Die Biennale ist noch bis zum 24. November geöffnet und immer eine Reise wert. Das Tagesticket für Giardini und Arsenale (zusammen an einem Tag kaum zu bewältigen) kostet 20€, ein Dreitagesticket 40€. Dazu kommt für Tagesbesucher der Lagunenstadt neuerdings und vorerst eine Besuchsgebühr von 5€. Beides ist auch im Internet erhältlich und dann als QR-Code mitzuführen. Dass die Tagesgebühr nach jahrelangen Diskussionen und Vorbereitungen ausgerechnet am Nationalfeiertag und dem ersten langen Wochenende der Biennale testweise eingeführt wurde, ist für die Verwaltung kein Ruhmesblatt und führte zu chaotischen Zuständen an den Ankunftsmolen der Tagestouristen. Und dass ausgerechnet dort im Block und quasi flächendeckend die angekündigten „Stichproben“ vorgenommen wurden, verdankt sich wohl entweder Gedankenlosigkeit oder einem beabsichtigten Abschreckungseffekt. Kenner wählten eine etwas längere Alternativroute und umgingen die mutwillig provozierten Menschenknäuel am Kai elegant durch die engen Gassen, wo sie vielleicht in einem der lokalen Cafes noch einen Espresso und ein kleines Gebäck genossen – auch das findet man noch.

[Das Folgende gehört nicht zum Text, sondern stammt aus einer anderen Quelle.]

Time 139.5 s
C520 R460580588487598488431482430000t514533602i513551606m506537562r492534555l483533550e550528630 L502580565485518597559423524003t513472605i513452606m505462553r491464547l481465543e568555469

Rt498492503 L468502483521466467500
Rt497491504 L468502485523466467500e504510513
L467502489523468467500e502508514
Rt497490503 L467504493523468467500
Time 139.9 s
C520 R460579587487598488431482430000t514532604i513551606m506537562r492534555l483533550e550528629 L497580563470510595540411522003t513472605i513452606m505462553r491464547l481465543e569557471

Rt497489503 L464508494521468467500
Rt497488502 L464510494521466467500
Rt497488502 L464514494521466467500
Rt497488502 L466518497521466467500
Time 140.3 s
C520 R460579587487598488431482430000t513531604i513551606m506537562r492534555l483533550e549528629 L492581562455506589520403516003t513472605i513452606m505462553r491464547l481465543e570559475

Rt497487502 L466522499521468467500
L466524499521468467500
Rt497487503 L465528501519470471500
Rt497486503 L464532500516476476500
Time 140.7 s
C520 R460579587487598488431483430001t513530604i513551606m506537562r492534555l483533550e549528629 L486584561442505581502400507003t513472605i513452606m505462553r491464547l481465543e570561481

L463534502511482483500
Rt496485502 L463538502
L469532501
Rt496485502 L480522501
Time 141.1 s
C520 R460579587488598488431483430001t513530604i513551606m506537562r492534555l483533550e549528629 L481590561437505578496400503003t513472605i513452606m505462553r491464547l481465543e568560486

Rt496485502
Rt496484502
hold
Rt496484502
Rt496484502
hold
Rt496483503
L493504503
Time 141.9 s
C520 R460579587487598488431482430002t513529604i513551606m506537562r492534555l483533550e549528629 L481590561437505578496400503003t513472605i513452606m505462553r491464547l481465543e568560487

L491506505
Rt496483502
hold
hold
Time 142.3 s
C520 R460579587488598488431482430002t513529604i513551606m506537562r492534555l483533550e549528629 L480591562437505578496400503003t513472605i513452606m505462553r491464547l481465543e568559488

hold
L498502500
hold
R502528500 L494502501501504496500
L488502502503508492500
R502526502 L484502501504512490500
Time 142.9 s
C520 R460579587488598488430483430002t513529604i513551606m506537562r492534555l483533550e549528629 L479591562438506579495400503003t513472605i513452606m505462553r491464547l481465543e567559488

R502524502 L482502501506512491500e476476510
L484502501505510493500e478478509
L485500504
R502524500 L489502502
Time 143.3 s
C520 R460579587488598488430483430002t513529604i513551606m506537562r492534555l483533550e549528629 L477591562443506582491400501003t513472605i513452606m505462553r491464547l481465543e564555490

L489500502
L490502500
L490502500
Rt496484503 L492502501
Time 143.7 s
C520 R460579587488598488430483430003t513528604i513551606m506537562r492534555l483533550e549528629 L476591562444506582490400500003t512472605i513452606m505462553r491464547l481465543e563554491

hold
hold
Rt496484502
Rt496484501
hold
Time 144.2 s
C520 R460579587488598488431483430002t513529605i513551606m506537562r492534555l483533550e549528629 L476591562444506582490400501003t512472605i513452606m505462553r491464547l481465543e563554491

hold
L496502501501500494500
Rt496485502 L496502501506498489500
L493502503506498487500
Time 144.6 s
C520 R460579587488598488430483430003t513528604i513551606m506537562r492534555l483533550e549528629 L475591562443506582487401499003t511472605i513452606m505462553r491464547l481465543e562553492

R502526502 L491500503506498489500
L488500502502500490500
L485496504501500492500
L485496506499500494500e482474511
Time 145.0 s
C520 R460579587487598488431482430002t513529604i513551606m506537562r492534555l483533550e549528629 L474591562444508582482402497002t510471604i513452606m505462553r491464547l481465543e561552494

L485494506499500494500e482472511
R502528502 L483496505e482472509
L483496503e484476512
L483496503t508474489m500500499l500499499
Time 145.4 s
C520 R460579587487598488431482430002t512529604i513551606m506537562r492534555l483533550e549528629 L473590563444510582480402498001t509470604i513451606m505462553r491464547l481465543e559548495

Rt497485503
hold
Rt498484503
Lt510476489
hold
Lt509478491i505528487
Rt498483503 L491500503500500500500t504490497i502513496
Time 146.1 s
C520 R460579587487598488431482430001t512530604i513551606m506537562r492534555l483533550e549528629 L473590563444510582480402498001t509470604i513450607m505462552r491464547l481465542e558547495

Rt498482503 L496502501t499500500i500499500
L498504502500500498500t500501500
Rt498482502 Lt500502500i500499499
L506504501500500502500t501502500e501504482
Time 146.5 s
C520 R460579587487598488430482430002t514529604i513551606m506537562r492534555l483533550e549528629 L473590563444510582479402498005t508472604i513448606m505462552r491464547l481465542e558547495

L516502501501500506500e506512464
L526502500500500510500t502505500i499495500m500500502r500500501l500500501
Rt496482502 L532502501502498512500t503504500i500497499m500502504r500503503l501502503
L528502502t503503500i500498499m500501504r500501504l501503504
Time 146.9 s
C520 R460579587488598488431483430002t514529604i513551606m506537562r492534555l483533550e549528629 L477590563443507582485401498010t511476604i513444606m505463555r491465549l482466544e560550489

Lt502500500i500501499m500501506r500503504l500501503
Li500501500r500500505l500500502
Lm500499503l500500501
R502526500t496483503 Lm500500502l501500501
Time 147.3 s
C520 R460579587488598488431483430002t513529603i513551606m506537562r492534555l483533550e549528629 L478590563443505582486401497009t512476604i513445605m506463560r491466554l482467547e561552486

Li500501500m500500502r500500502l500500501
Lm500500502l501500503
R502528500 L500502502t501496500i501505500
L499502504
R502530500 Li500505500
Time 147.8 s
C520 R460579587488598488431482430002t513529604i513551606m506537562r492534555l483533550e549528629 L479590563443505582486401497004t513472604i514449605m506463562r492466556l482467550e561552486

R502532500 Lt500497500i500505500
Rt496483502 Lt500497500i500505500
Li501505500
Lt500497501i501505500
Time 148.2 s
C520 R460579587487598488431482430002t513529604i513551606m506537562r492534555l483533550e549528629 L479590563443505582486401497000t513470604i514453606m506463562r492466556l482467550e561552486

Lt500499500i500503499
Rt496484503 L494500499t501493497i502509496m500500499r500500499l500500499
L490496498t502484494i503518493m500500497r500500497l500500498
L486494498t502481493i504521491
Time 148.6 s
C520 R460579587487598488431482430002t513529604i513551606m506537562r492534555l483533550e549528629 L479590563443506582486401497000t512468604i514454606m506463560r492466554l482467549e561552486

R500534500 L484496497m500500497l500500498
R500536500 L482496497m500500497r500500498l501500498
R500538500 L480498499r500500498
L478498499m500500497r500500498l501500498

Persönliches Highlight des Autors war eine aufwendige Videoprojektion des Schweizer Pavillons im Halbrund eines Himmelsgewölbes, eine Art ungemein selbstironischer Werbefilm einer „Super Superior Civilisation“. Gleichauf und von den meisten anderen Kommentatoren favorisiert ist der Österreichische Pavillon, bespielt von Anna Jermolaewa, die 1970 in Leningrad (UdSSR) geboren wurde und 1989 aus politischen Gründen aus der Sowjetunion fliehen musste. Ein Video von Proben zum Schwanensee-Ballett von Tschaikowski kann als Code für einen erwünschten Machtwechsel gelesen werden. Zu Sowjetzeiten wurde Schwanensee im Fernsehen oft in Phasen politischer Unruhe oder nach dem Tod eines Staatsoberhaupts gespielt – manchmal in Dauerschleife. Ein Raum mit verschiedenen Blumenarrangements ist alles andere als unschuldig: Sie stehen jeweils für eine Revolution. Nelken stehen für die portugiesische Revolution von 1974 und so weiter. Aufsehen erregen sechs Telefonzellen nicht nur bei jungen Besuchern, die gar nicht mehr wissen, was eine Telefonzelle überhaupt ist. Schon ihr Transport per Vaporetto auf den Kanälen Venedigs zu den Giardini war ein Spektakel. Sie stammen aus Traiskirchen. Für viele Flüchtlingen waren sie das Kommunikationsmittel in die alte Heimat. Auch für Anna Jermolaewa. In einem Video von einer Sitzbank im Westbahnhof erzählt sie von der Suche nach der bequemsten Schlafstellung. Die Nächte ihrer ersten Woche in Wien hatte sie dort zugebracht.